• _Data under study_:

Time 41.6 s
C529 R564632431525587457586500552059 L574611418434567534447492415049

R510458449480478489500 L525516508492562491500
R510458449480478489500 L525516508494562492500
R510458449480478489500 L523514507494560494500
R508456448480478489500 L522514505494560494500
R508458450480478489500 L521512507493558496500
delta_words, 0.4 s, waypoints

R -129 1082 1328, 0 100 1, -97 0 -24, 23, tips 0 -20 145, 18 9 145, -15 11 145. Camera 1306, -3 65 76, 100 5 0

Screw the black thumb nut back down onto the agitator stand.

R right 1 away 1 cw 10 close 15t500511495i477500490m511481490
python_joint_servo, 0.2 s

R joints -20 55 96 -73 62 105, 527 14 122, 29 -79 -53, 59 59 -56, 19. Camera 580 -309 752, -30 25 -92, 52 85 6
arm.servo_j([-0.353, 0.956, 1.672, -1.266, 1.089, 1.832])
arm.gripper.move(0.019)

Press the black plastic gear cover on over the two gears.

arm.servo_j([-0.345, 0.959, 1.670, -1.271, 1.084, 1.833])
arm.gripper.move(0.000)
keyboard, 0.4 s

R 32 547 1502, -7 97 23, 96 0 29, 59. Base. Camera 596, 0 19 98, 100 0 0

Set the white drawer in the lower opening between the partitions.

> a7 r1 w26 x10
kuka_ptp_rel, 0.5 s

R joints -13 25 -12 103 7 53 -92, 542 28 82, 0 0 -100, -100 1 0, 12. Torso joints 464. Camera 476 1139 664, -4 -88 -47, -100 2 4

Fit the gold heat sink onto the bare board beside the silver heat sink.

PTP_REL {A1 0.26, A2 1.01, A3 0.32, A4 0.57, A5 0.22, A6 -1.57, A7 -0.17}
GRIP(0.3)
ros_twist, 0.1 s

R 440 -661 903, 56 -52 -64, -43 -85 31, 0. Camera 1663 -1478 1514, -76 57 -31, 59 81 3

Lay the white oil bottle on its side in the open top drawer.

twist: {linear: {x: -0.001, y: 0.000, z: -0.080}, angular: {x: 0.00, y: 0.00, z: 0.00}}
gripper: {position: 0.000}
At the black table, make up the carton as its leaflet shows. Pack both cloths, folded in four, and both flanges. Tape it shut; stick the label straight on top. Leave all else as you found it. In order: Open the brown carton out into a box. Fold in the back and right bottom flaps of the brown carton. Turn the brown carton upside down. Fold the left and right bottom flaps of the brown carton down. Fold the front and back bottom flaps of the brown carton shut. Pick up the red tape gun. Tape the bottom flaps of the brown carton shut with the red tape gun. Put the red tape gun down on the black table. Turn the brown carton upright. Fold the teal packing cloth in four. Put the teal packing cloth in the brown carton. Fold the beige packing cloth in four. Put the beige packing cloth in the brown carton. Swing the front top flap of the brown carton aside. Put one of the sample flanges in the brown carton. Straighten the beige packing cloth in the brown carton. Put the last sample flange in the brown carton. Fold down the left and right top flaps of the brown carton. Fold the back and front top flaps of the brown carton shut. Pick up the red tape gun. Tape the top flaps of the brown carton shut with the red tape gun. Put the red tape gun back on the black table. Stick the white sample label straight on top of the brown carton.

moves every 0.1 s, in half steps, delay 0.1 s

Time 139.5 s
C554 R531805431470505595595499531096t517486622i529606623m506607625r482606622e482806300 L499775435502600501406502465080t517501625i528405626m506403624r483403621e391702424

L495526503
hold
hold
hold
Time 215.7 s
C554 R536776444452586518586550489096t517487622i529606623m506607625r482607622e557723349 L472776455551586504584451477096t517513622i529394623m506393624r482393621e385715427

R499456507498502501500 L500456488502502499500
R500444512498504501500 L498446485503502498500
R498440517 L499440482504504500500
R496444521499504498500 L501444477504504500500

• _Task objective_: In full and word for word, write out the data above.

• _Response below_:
Time 41.6 s
C529 R564632431525587457586500552059 L574611418434567534447492415049

R510458449480478489500 L525516508492562491500
R510458449480478489500 L525516508494562492500
R510458449480478489500 L523514507494560494500
R508456448480478489500 L522514505494560494500
R508458450480478489500 L521512507493558496500
delta_words, 0.4 s, waypoints

R -129 1082 1328, 0 100 1, -97 0 -24, 23, tips 0 -20 145, 18 9 145, -15 11 145. Camera 1306, -3 65 76, 100 5 0

Screw the black thumb nut back down onto the agitator stand.

R right 1 away 1 cw 10 close 15t500511495i477500490m511481490
python_joint_servo, 0.2 s

R joints -20 55 96 -73 62 105, 527 14 122, 29 -79 -53, 59 59 -56, 19. Camera 580 -309 752, -30 25 -92, 52 85 6
arm.servo_j([-0.353, 0.956, 1.672, -1.266, 1.089, 1.832])
arm.gripper.move(0.019)

Press the black plastic gear cover on over the two gears.

arm.servo_j([-0.345, 0.959, 1.670, -1.271, 1.084, 1.833])
arm.gripper.move(0.000)
keyboard, 0.4 s

R 32 547 1502, -7 97 23, 96 0 29, 59. Base. Camera 596, 0 19 98, 100 0 0

Set the white drawer in the lower opening between the partitions.

> a7 r1 w26 x10
kuka_ptp_rel, 0.5 s

R joints -13 25 -12 103 7 53 -92, 542 28 82, 0 0 -100, -100 1 0, 12. Torso joints 464. Camera 476 1139 664, -4 -88 -47, -100 2 4

Fit the gold heat sink onto the bare board beside the silver heat sink.

PTP_REL {A1 0.26, A2 1.01, A3 0.32, A4 0.57, A5 0.22, A6 -1.57, A7 -0.17}
GRIP(0.3)
ros_twist, 0.1 s

R 440 -661 903, 56 -52 -64, -43 -85 31, 0. Camera 1663 -1478 1514, -76 57 -31, 59 81 3

Lay the white oil bottle on its side in the open top drawer.

twist: {linear: {x: -0.001, y: 0.000, z: -0.080}, angular: {x: 0.00, y: 0.00, z: 0.00}}
gripper: {position: 0.000}
At the black table, make up the carton as its leaflet shows. Pack both cloths, folded in four, and both flanges. Tape it shut; stick the label straight on top. Leave all else as you found it. In order: Open the brown carton out into a box. Fold in the back and right bottom flaps of the brown carton. Turn the brown carton upside down. Fold the left and right bottom flaps of the brown carton down. Fold the front and back bottom flaps of the brown carton shut. Pick up the red tape gun. Tape the bottom flaps of the brown carton shut with the red tape gun. Put the red tape gun down on the black table. Turn the brown carton upright. Fold the teal packing cloth in four. Put the teal packing cloth in the brown carton. Fold the beige packing cloth in four. Put the beige packing cloth in the brown carton. Swing the front top flap of the brown carton aside. Put one of the sample flanges in the brown carton. Straighten the beige packing cloth in the brown carton. Put the last sample flange in the brown carton. Fold down the left and right top flaps of the brown carton. Fold the back and front top flaps of the brown carton shut. Pick up the red tape gun. Tape the top flaps of the brown carton shut with the red tape gun. Put the red tape gun back on the black table. Stick the white sample label straight on top of the brown carton.

moves every 0.1 s, in half steps, delay 0.1 s

Time 139.5 s
C554 R531805431470505595595499531096t517486622i529606623m506607625r482606622e482806300 L499775435502600501406502465080t517501625i528405626m506403624r483403621e391702424

L495526503
hold
hold
hold
Time 215.7 s
C554 R536776444452586518586550489096t517487622i529606623m506607625r482607622e557723349 L472776455551586504584451477096t517513622i529394623m506393624r482393621e385715427

R499456507498502501500 L500456488502502499500
R500444512498504501500 L498446485503502498500
R498440517 L499440482504504500500
R496444521499504498500 L501444477504504500500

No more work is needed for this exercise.